シリアにおける最近の政権交代と急速に変化する国内および地域の状況を受けて、世界の医療団は、人道支援を必要とする1670万人のシリアの人々の変化するニーズに対応しています。
過去14年間、シリアの民間人は紛争の矢面に立たされ、数千人の死傷者と数百万人の人々が国内外で避難を余儀なくされ、人道支援の必要性がかつてないレベルに達しました。戦争中、病院、発電所、主要なアクセスルートを含む多くのインフラが攻撃を受け、人道支援活動が著しく妨げられていました。
政治情勢や治安情勢が急速に変化する中、深刻な人道危機は続いています。世界の医療団は、特にシリア国内および国境付近での大規模な避難民に対応しようとしています。2024年11月27日以降、シリア全土で80万人から100万人が避難しており、イドリブ県だけで34万5375人、シリア北東部では10万人以上が避難しています。医療関係者として、世界の医療団は2011年に紛争が始まって以来、シリアの医療体制の崩壊を目の当たりにしてきました。私たちのチームは、新たにアクセスできる地域に行き、現地の医療機関を支援し、強化することを計画しています。
世界の医療団は迅速に対応
シリア北西部および旧政府支配地域における緊急対応の一環として、世界の医療団は、2024年11月27日から12月8日の間に、戦闘の影響を受けた地域に医療チームと物資を迅速に派遣することを優先しました。反政府勢力の侵攻の影響を鑑み、まずアレッポで必須の医療を提供することに重点を置き、続いてハマ、ホムス、ダマスカスに展開しました。医薬品や消耗品を含む医療物資の効率的な配布を確実にするために、地元の保健当局や国際パートナーと緊密に連携しています。
「私たちのチームは、人々の広範な健康上のニーズを検証し、変化する状況にタイムリーに対応できるようにしています。

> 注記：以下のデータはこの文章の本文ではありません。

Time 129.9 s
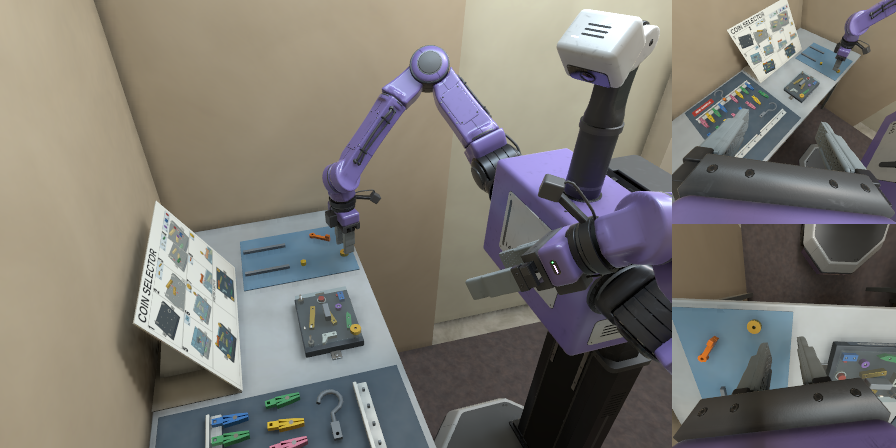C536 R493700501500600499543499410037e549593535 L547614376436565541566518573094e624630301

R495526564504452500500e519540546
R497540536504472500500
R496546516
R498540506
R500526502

私たちは人命救助に全力を尽くしており、ニーズ検証を続けながら治安情勢の変化に留意して活動を調整していきます」とトルコの世界の医療団のハカン・ビルギン会長は言います。
世界の医療団はシリア北東部でも活動していますが、最近の情勢の変化により住民とスタッフ双方の安全が脅かされています。医療サービスは限界に達しており、ほとんどの施設はNGOに依存しています。レバノンからの難民2万人以上とシリア北西部からの避難民10万人が流入したことで、脆弱な医療体制はさらに圧迫されています。すべての人々に医療サービスへのアクセスを提供できず、資金が深刻に不足しており、対応を拡大するためには追加的な資源が緊急に必要となっています。
世界の医療団はすべての当事者に人権を尊重し、人道支援を促進するよう呼びかけます
私たちはすべての当事者に対し、シリアの人々の人権を尊重し、支援を必要とする1670万人への人道支援を促進するよう求めます。シリア情勢は地域問題と深く関わっているため、私たちはすべての当事者に対し、敵対行為を停止し、長年の激しい紛争で疲弊したコミュニティを保護するよう求めます。医療施設を含む民間インフラは保護されなければならず、決して標的にされてはなりません。これらは民間人の保護と人道支援の提供に不可欠です。人道支援のアクセスを尊重し、医療従事者や他の支援者がアクセスできるようにする必要があります。
海外に居住する人々の安全な帰還には、人道的・治安上の条件が依然として不十分であるため、私たちは各国に対し、ノン・ルフールマン原則(国外に避難している人々を強制的に帰還させないという原則)を堅持し、人々の庇護を維持し、人々が自分の将来を決定する権利を尊重し、シリアへの強制送還を控えるよう求めます。
私たちは援助国に対し、以下の支援を優先するよう呼びかけます。
• シリア全土における人々の基礎的医療サービスへの、安全かつ継続的なアクセスを確保すること
• 必須医薬品や手術キットの深刻な不足を緩和するために、医療サプライチェーンを強化すること
• 現在ごく一部にしか届いていないメンタルヘルスおよび心理社会的支援サービスを拡大すること
2024年12月10日
シリアにおける世界の医療団の活動
世界の医療団は2008年にシリアでの活動を開始し、紛争が始まる前からシリア・アラブ赤新月社(SARC)と提携してアレッポ県で基礎医療サービスを提供してきました。過去14年間にわたり、世界の医療団はシリアの戦争被害を受けた人々に数多くの医療・人道支援を実施してきました。これらには緊急医療、性と生殖に関する健康サービス、感染症および非感染性疾患の診療、メンタルヘルスおよび心理社会的サポートが含まれます。